I am trying to create container using rest api in azure storage. I have followed everything written in microsoft's documentation provided here and tried to create authorization token from here. Still I am getting:
403 Forbidden Server failed to authenticate the request.
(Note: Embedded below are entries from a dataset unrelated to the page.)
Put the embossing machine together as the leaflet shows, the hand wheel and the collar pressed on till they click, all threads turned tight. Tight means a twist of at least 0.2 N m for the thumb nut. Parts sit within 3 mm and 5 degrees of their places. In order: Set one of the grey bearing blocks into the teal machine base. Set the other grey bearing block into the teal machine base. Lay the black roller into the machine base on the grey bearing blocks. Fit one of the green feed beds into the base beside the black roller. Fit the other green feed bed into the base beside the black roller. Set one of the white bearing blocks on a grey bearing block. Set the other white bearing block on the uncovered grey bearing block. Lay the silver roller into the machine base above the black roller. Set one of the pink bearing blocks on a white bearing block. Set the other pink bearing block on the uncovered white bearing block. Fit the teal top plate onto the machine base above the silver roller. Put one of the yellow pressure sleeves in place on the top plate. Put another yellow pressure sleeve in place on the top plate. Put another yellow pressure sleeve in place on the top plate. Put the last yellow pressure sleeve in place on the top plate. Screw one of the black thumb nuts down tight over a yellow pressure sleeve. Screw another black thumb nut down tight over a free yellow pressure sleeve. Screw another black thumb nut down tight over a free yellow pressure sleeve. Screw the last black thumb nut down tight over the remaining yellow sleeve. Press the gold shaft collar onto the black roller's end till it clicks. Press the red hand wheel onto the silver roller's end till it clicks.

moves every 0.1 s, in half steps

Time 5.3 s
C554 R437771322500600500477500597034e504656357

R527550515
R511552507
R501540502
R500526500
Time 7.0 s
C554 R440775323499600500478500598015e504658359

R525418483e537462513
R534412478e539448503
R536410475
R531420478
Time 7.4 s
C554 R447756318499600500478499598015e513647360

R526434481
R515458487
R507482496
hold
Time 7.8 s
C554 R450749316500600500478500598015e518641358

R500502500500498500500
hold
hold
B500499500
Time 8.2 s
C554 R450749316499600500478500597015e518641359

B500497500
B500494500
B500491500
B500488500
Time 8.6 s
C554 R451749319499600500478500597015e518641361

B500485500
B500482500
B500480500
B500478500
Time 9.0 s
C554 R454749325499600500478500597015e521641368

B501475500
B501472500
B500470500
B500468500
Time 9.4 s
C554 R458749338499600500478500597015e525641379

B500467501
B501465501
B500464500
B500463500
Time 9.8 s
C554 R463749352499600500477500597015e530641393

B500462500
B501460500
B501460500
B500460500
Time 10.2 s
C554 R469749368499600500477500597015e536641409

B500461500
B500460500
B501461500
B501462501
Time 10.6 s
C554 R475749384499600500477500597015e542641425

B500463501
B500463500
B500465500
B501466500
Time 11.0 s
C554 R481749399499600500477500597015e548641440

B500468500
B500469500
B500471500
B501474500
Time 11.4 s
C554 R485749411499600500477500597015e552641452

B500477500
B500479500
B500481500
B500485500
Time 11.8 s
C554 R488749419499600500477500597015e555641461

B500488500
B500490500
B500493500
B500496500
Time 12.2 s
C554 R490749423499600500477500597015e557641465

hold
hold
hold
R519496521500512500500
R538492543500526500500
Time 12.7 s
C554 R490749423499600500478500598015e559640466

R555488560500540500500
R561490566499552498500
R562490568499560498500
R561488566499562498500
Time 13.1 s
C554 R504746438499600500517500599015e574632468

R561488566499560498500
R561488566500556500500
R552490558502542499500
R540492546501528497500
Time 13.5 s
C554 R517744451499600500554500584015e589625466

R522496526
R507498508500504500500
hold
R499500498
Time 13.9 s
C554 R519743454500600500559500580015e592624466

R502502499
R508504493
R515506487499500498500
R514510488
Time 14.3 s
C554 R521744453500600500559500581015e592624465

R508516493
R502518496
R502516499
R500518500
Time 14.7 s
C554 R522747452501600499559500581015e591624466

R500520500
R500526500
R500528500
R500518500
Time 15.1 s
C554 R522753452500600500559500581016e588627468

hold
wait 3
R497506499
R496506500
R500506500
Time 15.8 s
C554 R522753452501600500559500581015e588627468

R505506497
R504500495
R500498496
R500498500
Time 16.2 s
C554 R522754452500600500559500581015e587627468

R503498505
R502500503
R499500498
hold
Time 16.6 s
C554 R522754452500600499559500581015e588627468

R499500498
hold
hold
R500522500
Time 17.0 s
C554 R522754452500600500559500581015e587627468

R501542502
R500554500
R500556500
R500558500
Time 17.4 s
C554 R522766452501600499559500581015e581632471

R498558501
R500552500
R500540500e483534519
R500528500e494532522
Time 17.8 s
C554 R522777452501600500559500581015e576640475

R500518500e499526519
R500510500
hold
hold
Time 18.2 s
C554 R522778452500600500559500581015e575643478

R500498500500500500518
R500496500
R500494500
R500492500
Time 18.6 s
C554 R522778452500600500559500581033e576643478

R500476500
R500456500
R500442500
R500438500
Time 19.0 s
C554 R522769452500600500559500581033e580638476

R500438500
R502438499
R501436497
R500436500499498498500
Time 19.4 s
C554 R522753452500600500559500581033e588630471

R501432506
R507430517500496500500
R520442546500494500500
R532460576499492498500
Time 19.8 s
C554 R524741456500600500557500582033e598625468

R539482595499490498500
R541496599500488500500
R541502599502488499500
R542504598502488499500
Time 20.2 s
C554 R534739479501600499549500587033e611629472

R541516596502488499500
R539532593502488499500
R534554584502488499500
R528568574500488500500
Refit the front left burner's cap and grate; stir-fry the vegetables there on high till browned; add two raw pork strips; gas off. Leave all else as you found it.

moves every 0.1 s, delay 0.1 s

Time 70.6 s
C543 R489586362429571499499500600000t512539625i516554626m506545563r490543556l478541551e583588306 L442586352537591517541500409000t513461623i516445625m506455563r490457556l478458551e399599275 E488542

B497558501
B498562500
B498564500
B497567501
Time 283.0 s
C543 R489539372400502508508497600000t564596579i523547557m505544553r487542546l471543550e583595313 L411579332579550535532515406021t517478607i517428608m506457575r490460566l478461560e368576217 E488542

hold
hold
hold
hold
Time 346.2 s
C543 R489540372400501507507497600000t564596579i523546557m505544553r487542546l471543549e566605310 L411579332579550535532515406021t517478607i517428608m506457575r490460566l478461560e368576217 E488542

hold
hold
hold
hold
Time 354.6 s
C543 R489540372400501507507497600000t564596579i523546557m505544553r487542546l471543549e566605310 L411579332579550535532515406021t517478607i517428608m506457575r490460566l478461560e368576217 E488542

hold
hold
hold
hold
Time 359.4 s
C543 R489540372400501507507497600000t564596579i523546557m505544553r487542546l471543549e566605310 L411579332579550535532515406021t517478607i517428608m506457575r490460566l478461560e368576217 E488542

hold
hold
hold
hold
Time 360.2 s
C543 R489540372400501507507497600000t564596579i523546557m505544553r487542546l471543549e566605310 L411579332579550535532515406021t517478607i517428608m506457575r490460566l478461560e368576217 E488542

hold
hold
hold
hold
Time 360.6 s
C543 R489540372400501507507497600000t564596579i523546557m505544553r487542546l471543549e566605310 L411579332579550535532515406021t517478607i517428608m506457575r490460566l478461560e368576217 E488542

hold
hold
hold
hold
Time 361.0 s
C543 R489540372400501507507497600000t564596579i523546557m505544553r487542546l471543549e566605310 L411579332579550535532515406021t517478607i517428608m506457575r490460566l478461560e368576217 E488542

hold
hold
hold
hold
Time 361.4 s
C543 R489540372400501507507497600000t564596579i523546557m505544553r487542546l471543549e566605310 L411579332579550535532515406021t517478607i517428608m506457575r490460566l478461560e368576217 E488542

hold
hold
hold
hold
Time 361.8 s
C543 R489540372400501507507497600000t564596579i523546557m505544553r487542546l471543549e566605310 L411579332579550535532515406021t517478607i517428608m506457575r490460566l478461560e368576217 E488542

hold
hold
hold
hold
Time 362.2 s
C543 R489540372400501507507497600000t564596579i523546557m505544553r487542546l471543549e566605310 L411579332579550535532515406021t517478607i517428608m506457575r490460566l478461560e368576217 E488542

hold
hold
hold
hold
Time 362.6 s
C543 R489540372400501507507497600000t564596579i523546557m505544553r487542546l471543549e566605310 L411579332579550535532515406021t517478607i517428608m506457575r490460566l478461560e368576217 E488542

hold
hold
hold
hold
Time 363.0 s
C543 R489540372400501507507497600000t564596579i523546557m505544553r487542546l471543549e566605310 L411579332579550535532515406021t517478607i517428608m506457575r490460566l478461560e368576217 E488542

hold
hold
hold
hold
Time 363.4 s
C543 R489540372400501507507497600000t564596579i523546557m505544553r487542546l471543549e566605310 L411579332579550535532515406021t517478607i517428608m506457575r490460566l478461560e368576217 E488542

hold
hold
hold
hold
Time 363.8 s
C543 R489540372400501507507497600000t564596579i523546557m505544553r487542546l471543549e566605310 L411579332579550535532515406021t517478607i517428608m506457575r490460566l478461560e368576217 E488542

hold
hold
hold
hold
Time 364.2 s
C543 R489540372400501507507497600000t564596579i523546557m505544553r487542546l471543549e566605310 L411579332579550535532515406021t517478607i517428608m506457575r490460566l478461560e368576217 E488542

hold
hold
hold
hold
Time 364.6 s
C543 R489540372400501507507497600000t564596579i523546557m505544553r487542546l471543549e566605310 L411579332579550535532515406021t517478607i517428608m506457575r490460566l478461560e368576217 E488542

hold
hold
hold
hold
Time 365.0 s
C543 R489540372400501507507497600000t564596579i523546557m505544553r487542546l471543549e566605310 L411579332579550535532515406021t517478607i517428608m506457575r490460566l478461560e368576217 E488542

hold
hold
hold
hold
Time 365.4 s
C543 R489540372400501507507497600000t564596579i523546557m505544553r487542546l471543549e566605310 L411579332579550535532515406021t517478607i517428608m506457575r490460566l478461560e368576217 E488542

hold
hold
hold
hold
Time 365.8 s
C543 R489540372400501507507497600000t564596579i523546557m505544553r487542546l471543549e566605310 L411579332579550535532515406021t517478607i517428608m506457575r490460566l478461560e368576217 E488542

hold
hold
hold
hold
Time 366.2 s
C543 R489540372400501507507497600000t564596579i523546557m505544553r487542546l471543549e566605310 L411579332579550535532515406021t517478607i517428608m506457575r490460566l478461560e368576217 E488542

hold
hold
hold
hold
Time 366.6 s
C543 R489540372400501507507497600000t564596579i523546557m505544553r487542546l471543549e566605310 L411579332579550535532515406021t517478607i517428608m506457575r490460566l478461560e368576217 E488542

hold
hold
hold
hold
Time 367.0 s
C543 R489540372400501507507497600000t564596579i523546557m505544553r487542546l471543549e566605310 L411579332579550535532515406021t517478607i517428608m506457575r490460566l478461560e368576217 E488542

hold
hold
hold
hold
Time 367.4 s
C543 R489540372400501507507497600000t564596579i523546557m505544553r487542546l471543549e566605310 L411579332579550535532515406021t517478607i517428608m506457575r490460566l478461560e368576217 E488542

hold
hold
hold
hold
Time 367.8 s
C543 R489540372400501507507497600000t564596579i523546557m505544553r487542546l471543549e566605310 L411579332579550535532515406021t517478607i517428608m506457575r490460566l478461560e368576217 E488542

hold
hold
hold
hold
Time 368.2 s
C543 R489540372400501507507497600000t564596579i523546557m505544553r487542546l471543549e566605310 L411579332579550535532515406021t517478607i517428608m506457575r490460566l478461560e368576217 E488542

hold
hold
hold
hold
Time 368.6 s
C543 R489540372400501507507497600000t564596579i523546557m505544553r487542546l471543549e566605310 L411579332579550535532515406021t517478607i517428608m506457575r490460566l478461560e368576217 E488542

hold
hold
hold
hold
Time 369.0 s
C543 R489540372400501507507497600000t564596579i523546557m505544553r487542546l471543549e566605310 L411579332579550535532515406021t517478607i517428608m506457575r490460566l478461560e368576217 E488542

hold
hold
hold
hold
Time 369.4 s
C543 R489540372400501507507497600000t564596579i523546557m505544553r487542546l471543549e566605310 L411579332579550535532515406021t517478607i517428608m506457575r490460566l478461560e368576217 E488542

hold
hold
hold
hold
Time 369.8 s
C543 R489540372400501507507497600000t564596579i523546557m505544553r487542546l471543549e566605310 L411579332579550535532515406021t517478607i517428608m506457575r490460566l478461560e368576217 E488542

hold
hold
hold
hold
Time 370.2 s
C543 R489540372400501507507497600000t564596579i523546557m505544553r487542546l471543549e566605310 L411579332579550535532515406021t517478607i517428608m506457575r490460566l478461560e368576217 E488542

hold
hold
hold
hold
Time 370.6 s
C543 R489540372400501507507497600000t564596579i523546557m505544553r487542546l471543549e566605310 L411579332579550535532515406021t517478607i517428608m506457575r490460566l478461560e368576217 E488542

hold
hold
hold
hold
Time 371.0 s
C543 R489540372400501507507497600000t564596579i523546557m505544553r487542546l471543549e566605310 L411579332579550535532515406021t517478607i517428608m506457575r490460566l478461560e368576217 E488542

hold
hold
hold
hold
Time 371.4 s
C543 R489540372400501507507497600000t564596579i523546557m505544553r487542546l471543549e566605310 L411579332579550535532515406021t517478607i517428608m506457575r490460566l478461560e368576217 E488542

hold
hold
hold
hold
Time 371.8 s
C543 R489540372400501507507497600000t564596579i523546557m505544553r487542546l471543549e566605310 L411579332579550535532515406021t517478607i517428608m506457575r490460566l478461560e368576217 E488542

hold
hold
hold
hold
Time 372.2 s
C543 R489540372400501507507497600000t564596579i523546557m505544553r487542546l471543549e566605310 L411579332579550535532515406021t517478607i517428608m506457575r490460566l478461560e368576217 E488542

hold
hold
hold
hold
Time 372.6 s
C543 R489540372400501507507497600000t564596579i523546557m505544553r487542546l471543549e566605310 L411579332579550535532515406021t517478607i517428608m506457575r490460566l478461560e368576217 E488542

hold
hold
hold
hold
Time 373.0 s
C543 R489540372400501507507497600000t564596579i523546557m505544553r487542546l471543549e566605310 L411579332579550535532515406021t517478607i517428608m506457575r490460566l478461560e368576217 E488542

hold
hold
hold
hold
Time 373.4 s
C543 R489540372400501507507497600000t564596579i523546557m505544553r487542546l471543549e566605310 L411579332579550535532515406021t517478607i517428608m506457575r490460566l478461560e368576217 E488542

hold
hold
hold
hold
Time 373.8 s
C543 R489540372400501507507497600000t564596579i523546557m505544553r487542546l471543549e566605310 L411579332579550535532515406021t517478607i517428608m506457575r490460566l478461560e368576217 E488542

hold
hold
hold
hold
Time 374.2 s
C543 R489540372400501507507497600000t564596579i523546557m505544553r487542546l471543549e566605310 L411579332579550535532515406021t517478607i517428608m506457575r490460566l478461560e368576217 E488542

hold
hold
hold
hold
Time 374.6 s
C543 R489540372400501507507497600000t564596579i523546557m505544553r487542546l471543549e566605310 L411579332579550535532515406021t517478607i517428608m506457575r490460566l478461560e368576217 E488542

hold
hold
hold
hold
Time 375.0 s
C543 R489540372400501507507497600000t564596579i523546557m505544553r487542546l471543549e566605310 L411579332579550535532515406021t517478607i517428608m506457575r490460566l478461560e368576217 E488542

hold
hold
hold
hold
Make sure the value of Authorization header is formed correctly including the signature.
Below is my code snippet.
class Program
{
private const string BlobStorageAccount = "myacc";
private const string BlobStorageAccessKey = "ACCESS_KEY";
static void Main(string[] args)
{
CreateContainer("myfirstcontainer");
}
private static bool CreateContainer(string containerName)
{
String requestMethod = "PUT";
String msVersion = "2016-05-31";
string dt = DateTime.UtcNow.ToString("R", CultureInfo.InvariantCulture);
String canHeaders = String.Format("x-ms-date:{0}\nx-ms-version:{1}", dt, msVersion);
String canResource = String.Format("/{0}/{1}\nrestype:container", BlobStorageAccount, containerName);
String SignStr = String.Format("{0}\n\n\n\n\n\n\n\n\n\n\n\n{1}\n{2}", requestMethod, canHeaders, canResource);
string auth = CreateAuthString(SignStr);
string urlPath = string.Format("https://{0}.blob.core.windows.net/{1}?restype=container", BlobStorageAccount, containerName);
Uri uri = new Uri(urlPath);
HttpClient client = new HttpClient();
client.DefaultRequestHeaders.Add("x-ms-date", dt);
client.DefaultRequestHeaders.Add("x-ms-version", "2016-05-31");
client.DefaultRequestHeaders.Add("x-ms-client-request-id", Guid.NewGuid().ToString());
client.DefaultRequestHeaders.Add("Authorization", auth);
HttpContent empty = null;
HttpResponseMessage response = client.PutAsync(uri, empty).Result;
return response.IsSuccessStatusCode;
}
private static String CreateAuthString(String SignStr)
{
String signature = string.Empty;
byte[] unicodeKey = Convert.FromBase64String(BlobStorageAccessKey);
using (HMACSHA256 hmacSha256 = new HMACSHA256(unicodeKey))
{
Byte[] dataToHmac = System.Text.Encoding.UTF8.GetBytes(SignStr);
signature = Convert.ToBase64String(hmacSha256.ComputeHash(dataToHmac));
}
String authorizationHeader = String.Format(
CultureInfo.InvariantCulture,
"{0} {1}:{2}",
"SharedKey",
BlobStorageAccount,
signature);
return authorizationHeader;
}
}
Your request includes 3 request headers but
canHeaders
only include 2. So you would need to add the 3rd header there.